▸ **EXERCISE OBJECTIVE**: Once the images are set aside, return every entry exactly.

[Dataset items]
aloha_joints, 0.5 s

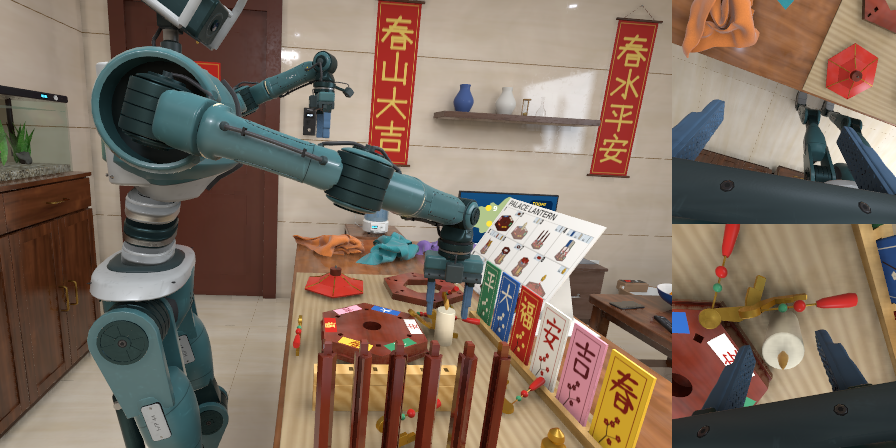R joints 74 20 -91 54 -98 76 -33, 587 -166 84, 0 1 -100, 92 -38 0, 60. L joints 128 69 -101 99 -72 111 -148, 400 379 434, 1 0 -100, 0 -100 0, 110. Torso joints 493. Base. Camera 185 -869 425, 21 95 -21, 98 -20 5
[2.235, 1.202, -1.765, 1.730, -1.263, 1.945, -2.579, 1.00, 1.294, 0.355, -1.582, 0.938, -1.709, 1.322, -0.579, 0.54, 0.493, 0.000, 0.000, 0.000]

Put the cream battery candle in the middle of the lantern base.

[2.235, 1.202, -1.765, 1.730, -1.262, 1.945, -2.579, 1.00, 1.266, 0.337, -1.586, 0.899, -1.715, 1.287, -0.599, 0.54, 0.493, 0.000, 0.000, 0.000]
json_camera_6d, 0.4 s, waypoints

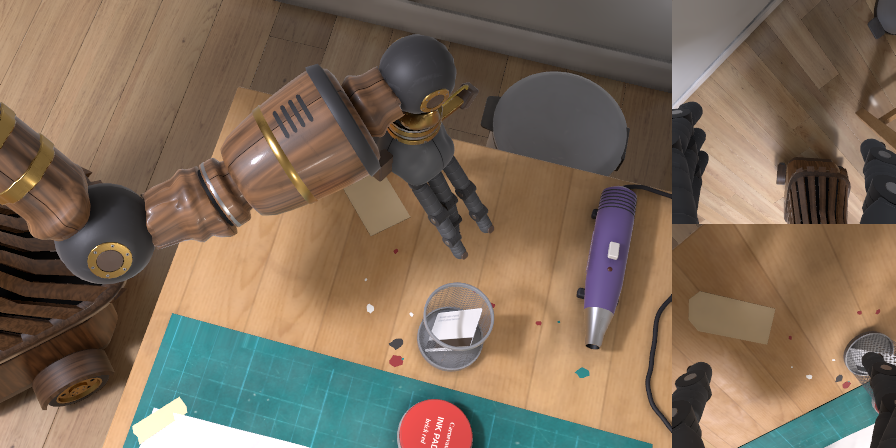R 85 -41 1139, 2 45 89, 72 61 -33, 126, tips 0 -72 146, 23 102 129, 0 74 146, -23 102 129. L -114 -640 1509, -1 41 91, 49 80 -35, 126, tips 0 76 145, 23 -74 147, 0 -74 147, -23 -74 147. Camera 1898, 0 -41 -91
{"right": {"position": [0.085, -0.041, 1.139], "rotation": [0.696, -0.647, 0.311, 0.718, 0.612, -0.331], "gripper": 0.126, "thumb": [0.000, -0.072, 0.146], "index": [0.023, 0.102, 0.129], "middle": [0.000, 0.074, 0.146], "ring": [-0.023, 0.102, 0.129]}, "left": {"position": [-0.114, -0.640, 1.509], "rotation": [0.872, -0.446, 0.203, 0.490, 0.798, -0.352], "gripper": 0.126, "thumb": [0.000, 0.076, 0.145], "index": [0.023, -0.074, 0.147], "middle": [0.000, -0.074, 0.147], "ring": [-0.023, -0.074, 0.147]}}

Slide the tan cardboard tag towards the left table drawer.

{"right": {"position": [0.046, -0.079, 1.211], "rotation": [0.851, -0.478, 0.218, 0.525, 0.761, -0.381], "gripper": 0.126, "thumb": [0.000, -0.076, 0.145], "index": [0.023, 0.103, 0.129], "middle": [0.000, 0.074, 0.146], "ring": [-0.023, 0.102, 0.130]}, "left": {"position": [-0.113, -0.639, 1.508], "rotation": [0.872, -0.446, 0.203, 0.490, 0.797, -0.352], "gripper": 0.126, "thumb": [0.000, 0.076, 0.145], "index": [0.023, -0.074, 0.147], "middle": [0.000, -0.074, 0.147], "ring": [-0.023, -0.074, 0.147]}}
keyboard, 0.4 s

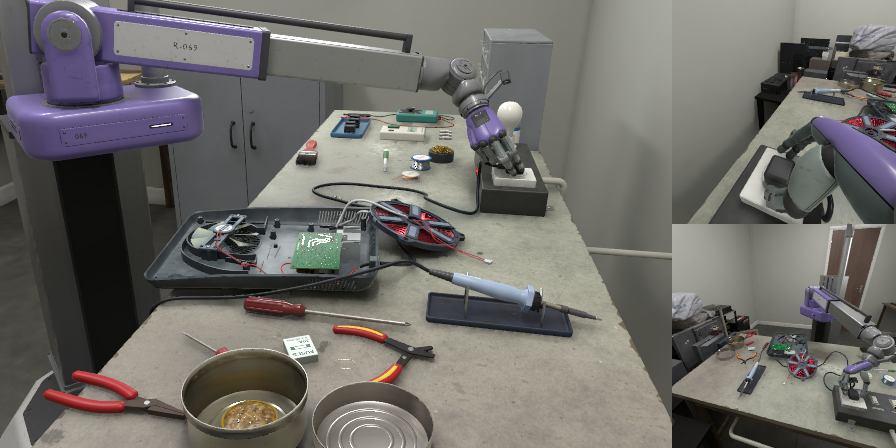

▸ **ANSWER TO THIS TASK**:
aloha_joints, 0.5 s

R joints 74 20 -91 54 -98 76 -33, 587 -166 84, 0 1 -100, 92 -38 0, 60. L joints 128 69 -101 99 -72 111 -148, 400 379 434, 1 0 -100, 0 -100 0, 110. Torso joints 493. Base. Camera 185 -869 425, 21 95 -21, 98 -20 5
[2.235, 1.202, -1.765, 1.730, -1.263, 1.945, -2.579, 1.00, 1.294, 0.355, -1.582, 0.938, -1.709, 1.322, -0.579, 0.54, 0.493, 0.000, 0.000, 0.000]

Put the cream battery candle in the middle of the lantern base.

[2.235, 1.202, -1.765, 1.730, -1.262, 1.945, -2.579, 1.00, 1.266, 0.337, -1.586, 0.899, -1.715, 1.287, -0.599, 0.54, 0.493, 0.000, 0.000, 0.000]
json_camera_6d, 0.4 s, waypoints

R 85 -41 1139, 2 45 89, 72 61 -33, 126, tips 0 -72 146, 23 102 129, 0 74 146, -23 102 129. L -114 -640 1509, -1 41 91, 49 80 -35, 126, tips 0 76 145, 23 -74 147, 0 -74 147, -23 -74 147. Camera 1898, 0 -41 -91
{"right": {"position": [0.085, -0.041, 1.139], "rotation": [0.696, -0.647, 0.311, 0.718, 0.612, -0.331], "gripper": 0.126, "thumb": [0.000, -0.072, 0.146], "index": [0.023, 0.102, 0.129], "middle": [0.000, 0.074, 0.146], "ring": [-0.023, 0.102, 0.129]}, "left": {"position": [-0.114, -0.640, 1.509], "rotation": [0.872, -0.446, 0.203, 0.490, 0.798, -0.352], "gripper": 0.126, "thumb": [0.000, 0.076, 0.145], "index": [0.023, -0.074, 0.147], "middle": [0.000, -0.074, 0.147], "ring": [-0.023, -0.074, 0.147]}}

Slide the tan cardboard tag towards the left table drawer.

{"right": {"position": [0.046, -0.079, 1.211], "rotation": [0.851, -0.478, 0.218, 0.525, 0.761, -0.381], "gripper": 0.126, "thumb": [0.000, -0.076, 0.145], "index": [0.023, 0.103, 0.129], "middle": [0.000, 0.074, 0.146], "ring": [-0.023, 0.102, 0.130]}, "left": {"position": [-0.113, -0.639, 1.508], "rotation": [0.872, -0.446, 0.203, 0.490, 0.797, -0.352], "gripper": 0.126, "thumb": [0.000, 0.076, 0.145], "index": [0.023, -0.074, 0.147], "middle": [0.000, -0.074, 0.147], "ring": [-0.023, -0.074, 0.147]}}
keyboard, 0.4 s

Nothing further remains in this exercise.